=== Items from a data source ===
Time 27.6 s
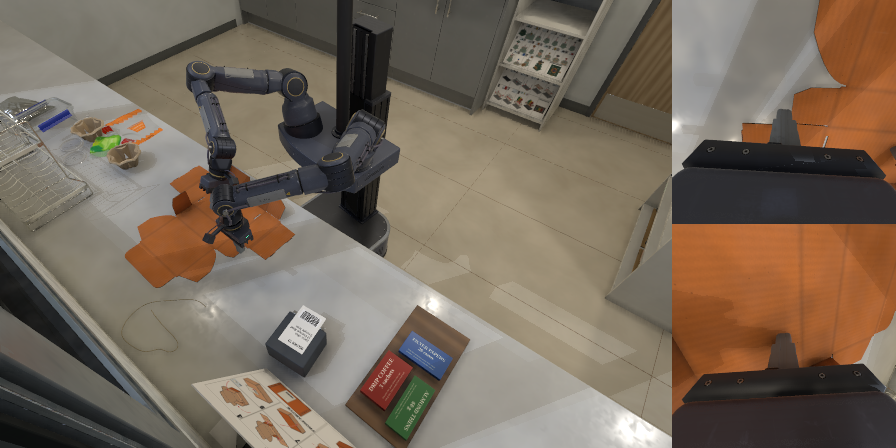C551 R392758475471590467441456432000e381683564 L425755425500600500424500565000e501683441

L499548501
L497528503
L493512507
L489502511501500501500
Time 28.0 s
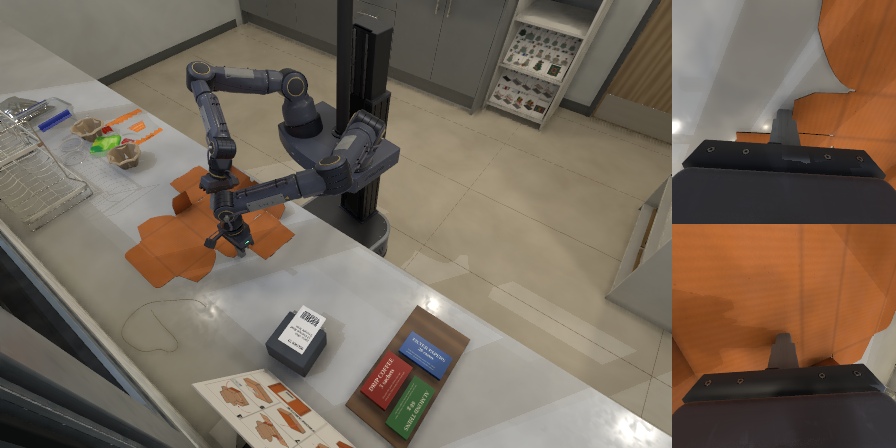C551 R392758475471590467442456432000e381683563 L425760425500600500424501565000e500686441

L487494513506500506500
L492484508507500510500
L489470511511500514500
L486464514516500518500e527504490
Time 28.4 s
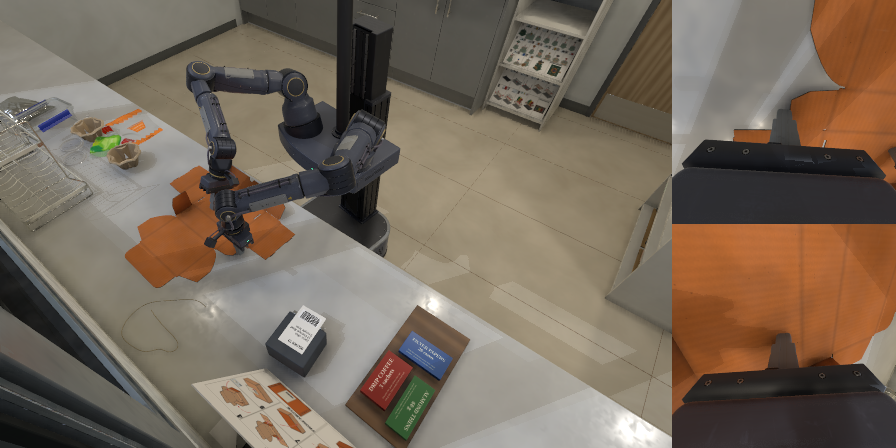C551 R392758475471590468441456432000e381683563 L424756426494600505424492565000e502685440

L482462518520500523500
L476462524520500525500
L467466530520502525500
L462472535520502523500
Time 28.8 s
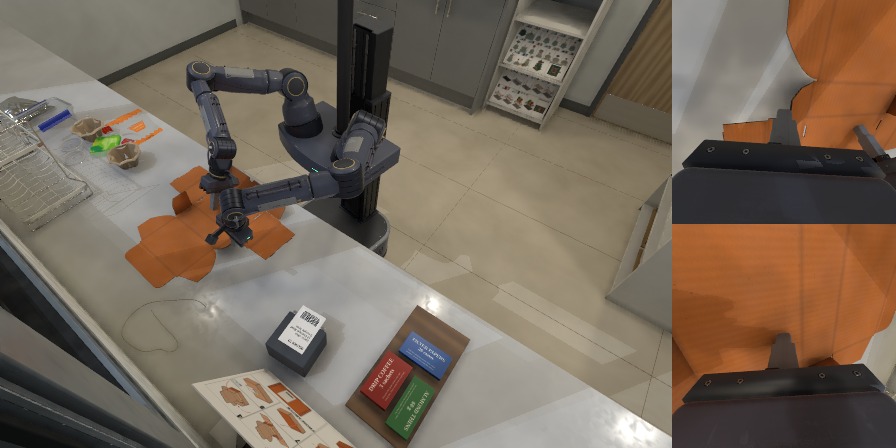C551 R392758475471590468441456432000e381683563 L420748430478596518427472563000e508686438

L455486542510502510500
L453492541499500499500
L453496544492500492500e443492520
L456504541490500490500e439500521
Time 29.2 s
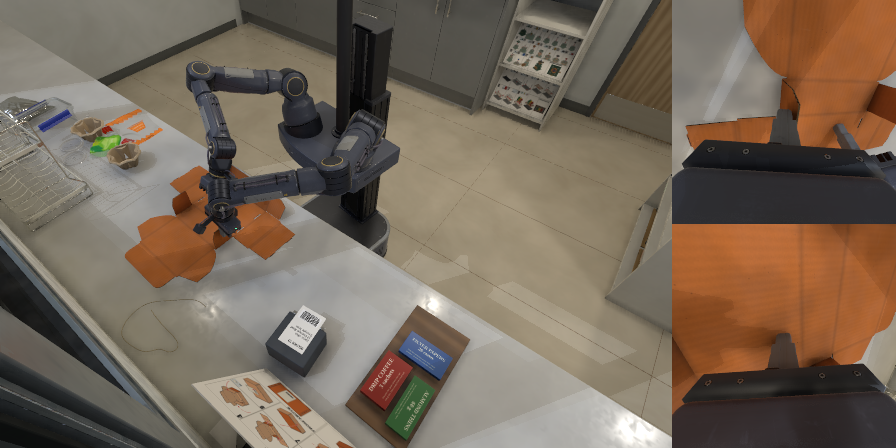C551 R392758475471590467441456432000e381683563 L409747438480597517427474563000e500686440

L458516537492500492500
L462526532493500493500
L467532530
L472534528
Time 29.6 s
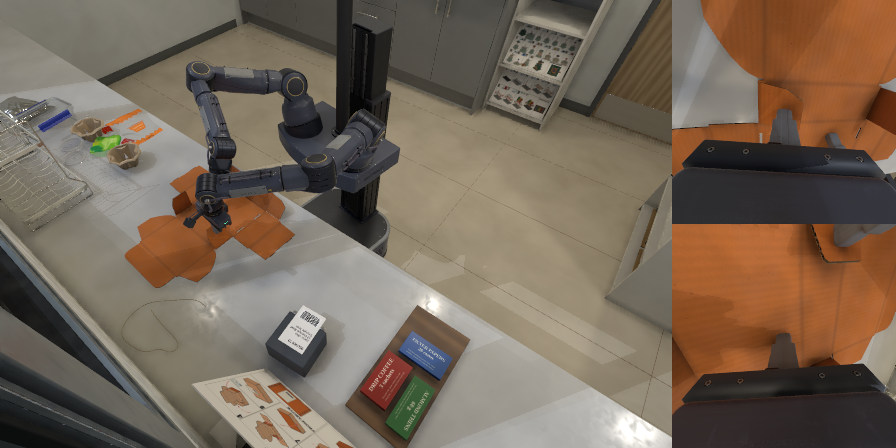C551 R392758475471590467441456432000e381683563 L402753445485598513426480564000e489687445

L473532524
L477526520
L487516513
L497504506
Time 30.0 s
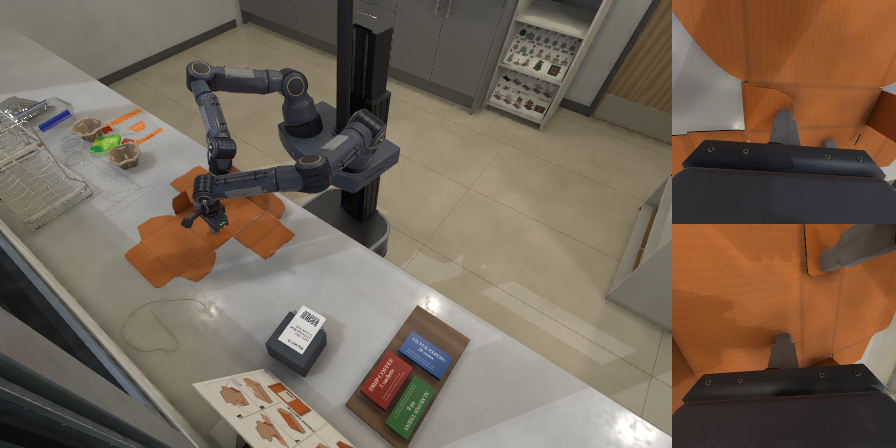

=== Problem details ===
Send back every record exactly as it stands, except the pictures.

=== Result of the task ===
Time 27.6 s
C551 R392758475471590467441456432000e381683564 L425755425500600500424500565000e501683441

L499548501
L497528503
L493512507
L489502511501500501500
Time 28.0 s
C551 R392758475471590467442456432000e381683563 L425760425500600500424501565000e500686441

L487494513506500506500
L492484508507500510500
L489470511511500514500
L486464514516500518500e527504490
Time 28.4 s
C551 R392758475471590468441456432000e381683563 L424756426494600505424492565000e502685440

L482462518520500523500
L476462524520500525500
L467466530520502525500
L462472535520502523500
Time 28.8 s
C551 R392758475471590468441456432000e381683563 L420748430478596518427472563000e508686438

L455486542510502510500
L453492541499500499500
L453496544492500492500e443492520
L456504541490500490500e439500521
Time 29.2 s
C551 R392758475471590467441456432000e381683563 L409747438480597517427474563000e500686440

L458516537492500492500
L462526532493500493500
L467532530
L472534528
Time 29.6 s
C551 R392758475471590467441456432000e381683563 L402753445485598513426480564000e489687445

L473532524
L477526520
L487516513
L497504506
Time 30.0 s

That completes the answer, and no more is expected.